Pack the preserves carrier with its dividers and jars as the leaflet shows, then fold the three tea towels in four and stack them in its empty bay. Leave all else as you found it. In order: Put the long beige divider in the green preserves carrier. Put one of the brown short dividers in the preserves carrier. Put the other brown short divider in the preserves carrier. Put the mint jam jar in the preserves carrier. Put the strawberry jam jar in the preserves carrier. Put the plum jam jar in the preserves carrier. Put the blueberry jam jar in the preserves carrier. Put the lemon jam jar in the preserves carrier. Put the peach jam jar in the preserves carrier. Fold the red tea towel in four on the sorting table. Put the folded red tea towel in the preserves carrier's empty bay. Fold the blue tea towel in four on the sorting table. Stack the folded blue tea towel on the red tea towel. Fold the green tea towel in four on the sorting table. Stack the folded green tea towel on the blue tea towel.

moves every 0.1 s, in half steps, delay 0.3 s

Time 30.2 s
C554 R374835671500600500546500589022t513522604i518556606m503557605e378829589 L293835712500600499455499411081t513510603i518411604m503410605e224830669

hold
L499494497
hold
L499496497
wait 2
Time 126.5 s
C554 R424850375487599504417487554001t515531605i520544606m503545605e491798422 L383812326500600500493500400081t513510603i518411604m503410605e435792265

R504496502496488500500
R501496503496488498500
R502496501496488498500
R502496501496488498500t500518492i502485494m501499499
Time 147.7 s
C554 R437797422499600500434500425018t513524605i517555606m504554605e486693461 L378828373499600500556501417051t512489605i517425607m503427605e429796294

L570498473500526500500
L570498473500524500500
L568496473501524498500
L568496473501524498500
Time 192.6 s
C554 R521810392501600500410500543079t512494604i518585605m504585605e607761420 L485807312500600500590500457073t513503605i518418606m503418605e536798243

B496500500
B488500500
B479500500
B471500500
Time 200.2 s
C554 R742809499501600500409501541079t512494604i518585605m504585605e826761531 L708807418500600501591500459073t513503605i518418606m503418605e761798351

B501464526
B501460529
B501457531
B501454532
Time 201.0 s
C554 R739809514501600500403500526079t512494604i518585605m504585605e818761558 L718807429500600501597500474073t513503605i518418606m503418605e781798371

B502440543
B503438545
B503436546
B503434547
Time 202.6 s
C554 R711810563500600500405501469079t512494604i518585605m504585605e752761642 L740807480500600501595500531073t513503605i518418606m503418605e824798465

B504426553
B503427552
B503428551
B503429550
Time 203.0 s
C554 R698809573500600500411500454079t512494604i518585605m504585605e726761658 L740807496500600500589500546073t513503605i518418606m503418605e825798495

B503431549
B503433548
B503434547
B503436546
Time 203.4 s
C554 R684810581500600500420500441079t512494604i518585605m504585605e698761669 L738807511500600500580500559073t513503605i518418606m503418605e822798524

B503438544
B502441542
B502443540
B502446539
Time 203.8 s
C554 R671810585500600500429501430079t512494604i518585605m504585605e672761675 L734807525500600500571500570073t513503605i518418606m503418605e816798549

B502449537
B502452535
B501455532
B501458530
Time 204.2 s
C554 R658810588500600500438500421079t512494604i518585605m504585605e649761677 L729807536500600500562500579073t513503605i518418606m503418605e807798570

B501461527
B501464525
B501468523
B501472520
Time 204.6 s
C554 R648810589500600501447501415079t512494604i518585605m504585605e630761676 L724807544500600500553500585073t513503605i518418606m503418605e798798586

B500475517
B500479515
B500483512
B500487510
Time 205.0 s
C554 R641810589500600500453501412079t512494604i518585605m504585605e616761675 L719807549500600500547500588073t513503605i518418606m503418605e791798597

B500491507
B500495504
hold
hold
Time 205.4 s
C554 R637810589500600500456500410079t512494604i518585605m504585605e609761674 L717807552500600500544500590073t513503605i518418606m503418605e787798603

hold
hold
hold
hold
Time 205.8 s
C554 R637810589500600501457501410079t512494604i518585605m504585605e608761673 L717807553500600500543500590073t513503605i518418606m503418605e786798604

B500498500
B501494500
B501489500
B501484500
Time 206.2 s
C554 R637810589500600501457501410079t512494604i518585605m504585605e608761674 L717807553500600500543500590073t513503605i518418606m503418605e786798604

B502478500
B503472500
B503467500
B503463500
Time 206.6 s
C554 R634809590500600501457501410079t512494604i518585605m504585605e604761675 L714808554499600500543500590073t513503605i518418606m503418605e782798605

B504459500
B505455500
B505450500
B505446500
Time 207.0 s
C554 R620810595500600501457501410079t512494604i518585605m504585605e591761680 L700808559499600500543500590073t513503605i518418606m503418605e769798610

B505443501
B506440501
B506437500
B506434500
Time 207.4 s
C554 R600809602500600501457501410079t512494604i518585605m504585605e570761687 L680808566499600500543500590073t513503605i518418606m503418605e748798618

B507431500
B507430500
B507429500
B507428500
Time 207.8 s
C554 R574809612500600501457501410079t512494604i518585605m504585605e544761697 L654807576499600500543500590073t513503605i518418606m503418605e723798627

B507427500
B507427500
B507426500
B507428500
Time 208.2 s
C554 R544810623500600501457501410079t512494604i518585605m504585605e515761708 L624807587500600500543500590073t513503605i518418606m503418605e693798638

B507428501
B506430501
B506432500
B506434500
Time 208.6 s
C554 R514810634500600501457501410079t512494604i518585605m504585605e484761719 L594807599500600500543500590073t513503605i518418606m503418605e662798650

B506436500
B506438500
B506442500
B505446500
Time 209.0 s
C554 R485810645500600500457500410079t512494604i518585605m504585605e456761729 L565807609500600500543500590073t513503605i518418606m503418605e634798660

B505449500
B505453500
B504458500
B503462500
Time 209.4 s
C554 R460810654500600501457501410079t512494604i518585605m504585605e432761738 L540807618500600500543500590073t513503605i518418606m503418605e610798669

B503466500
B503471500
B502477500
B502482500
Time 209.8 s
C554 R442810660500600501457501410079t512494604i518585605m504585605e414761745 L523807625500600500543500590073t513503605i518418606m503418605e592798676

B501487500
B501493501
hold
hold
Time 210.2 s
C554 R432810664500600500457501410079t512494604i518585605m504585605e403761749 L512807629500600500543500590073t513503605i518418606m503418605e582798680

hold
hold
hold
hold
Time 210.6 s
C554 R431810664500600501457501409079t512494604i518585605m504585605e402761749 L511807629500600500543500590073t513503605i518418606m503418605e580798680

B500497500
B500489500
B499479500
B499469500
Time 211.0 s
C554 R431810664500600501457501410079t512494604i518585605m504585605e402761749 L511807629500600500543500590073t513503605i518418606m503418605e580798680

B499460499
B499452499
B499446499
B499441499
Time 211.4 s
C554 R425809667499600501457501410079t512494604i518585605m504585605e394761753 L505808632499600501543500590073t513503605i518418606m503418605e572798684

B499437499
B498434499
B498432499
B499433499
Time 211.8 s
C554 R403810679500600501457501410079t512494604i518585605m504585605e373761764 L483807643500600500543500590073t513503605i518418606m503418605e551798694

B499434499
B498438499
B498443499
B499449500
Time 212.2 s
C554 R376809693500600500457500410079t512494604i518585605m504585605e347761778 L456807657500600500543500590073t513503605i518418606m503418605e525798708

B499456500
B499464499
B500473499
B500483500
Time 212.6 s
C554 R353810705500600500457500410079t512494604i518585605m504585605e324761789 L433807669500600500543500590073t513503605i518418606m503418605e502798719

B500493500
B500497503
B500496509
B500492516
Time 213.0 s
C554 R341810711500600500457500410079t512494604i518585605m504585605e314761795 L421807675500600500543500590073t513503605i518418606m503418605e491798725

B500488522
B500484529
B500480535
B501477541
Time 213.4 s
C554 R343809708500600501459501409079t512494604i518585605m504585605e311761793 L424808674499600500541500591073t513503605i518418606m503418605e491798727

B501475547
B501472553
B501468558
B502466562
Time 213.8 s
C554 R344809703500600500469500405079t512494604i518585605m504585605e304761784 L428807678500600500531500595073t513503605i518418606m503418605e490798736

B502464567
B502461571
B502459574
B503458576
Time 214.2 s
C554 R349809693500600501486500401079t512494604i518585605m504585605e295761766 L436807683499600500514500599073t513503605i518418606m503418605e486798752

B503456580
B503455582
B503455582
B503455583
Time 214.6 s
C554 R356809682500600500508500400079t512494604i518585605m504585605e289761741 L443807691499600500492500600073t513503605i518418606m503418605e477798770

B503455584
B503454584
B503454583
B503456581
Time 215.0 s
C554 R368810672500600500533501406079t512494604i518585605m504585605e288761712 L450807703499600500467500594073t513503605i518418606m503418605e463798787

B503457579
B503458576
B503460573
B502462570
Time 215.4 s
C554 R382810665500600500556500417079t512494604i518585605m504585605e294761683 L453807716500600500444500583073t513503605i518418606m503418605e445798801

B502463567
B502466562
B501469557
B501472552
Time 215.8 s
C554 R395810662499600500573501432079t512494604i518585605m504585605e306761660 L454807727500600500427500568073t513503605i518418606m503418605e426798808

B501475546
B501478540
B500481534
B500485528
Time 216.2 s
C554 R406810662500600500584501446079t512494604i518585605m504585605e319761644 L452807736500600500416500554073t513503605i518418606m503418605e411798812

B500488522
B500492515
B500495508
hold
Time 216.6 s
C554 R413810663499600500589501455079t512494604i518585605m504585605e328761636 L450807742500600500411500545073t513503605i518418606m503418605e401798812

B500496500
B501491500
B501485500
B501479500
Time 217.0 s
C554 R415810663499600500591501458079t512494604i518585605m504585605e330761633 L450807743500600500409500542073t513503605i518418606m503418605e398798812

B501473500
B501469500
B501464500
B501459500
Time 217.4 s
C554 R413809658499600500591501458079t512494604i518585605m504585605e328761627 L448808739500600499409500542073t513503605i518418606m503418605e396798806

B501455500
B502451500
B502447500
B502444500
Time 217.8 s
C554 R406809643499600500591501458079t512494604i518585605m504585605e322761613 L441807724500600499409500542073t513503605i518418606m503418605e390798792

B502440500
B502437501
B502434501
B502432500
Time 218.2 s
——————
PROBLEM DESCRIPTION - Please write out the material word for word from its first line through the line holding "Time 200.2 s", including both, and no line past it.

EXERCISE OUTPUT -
Pack the preserves carrier with its dividers and jars as the leaflet shows, then fold the three tea towels in four and stack them in its empty bay. Leave all else as you found it. In order: Put the long beige divider in the green preserves carrier. Put one of the brown short dividers in the preserves carrier. Put the other brown short divider in the preserves carrier. Put the mint jam jar in the preserves carrier. Put the strawberry jam jar in the preserves carrier. Put the plum jam jar in the preserves carrier. Put the blueberry jam jar in the preserves carrier. Put the lemon jam jar in the preserves carrier. Put the peach jam jar in the preserves carrier. Fold the red tea towel in four on the sorting table. Put the folded red tea towel in the preserves carrier's empty bay. Fold the blue tea towel in four on the sorting table. Stack the folded blue tea towel on the red tea towel. Fold the green tea towel in four on the sorting table. Stack the folded green tea towel on the blue tea towel.

moves every 0.1 s, in half steps, delay 0.3 s

Time 30.2 s
C554 R374835671500600500546500589022t513522604i518556606m503557605e378829589 L293835712500600499455499411081t513510603i518411604m503410605e224830669

hold
L499494497
hold
L499496497
wait 2
Time 126.5 s
C554 R424850375487599504417487554001t515531605i520544606m503545605e491798422 L383812326500600500493500400081t513510603i518411604m503410605e435792265

R504496502496488500500
R501496503496488498500
R502496501496488498500
R502496501496488498500t500518492i502485494m501499499
Time 147.7 s
C554 R437797422499600500434500425018t513524605i517555606m504554605e486693461 L378828373499600500556501417051t512489605i517425607m503427605e429796294

L570498473500526500500
L570498473500524500500
L568496473501524498500
L568496473501524498500
Time 192.6 s
C554 R521810392501600500410500543079t512494604i518585605m504585605e607761420 L485807312500600500590500457073t513503605i518418606m503418605e536798243

B496500500
B488500500
B479500500
B471500500
Time 200.2 s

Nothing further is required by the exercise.